Directed by Xavier Beauvois, from a script by Etienne Comar, Of Gods and Men is a beautifully constructed film that stylistically recalls Ingmar Bergman in theme and often Kurosawa in visual mastery. It's an irony that many of my favorite films of theirs take place in the Middle-Ages, be they The Seventh Seal (whose last shot Beauvois dourly gives homage to) or The Hidden Fortress -- though Of Gods and Men's painterly compositions of scenic vistas more closely resemble Kurosawa's Dersu Uzala--since this story is so reminiscent of their styles, and subjects, and yet is a relatively contemporary, true-life tale.
Here Beauvois combines the gorgeous cinematography of Caroline Champetier (Tokyo!) with a minimalist approach to the narrative that unfolds at an initially languorous pace.

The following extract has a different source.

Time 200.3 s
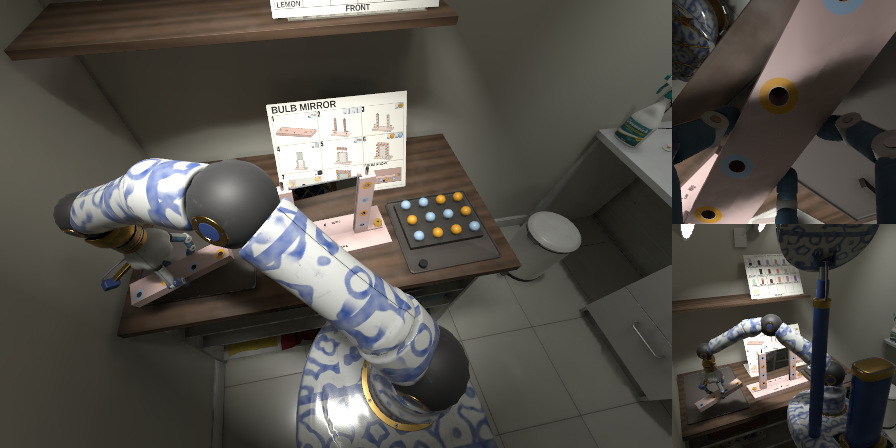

Rife with the larger philosophical musings of what it means to be a conscientious human, a true man of God, some of Christian's speeches, where he implores his fellow monks to not give up their mission and turn tail back to France, achieve genuine lucidity. They are rationales for faith and fealty that are among the best excuses for religion I've ever heard, despite their idealism being almost utterly absent in regular practice. But that's what makes Of Gods and Men the moving, enigmatic tale it is. Christian's ideals are its ideals.
Of Gods and Men's execution is a bit heavy-handed--its sense of humor resides in a few small scenes involving the world-weary Luc; a Last Supper montage set to Swan Lake is cloyingly operatic--but while the films pace doesn't frustrate, the oblique manner in which the script reveals the background of the events surrounding the monks plight will have you wondering about the larger details behind their fate. I liked its style, though, a deeply philosophical treatise on the devotion of the pious conflated against forces, old and new, beyond their control. Despite its dead seriousness, Beauvois' confident direction and Comar's erudite script make for a compellingly dense work of cinema.
Lambert Wilson as Christian, is fine, though again, deadly serious. His character is wracked with doubt: unwilling to be a martyr, yet unable to relinquish his faith and commitment to his role in the events unfolding in his adopted home.
Michael Lonsdale is unaffectedly great as Luc, a tired, old-soul of a doctor whose fidelity to his calling and his waning years makes him a fearless stalwart with an air of mirthful exhaustion. Nothing really fazes him anymore. Lonsdale crafts a truly memorable performance.
Of Gods and Men is leisurely in its pace and grudging in its narrative reveals. You'll probably want to find a book about the larger tale after it's over. But, the characters that it renders and the deeply considered lives they lead are more than compelling enough to leave a mark.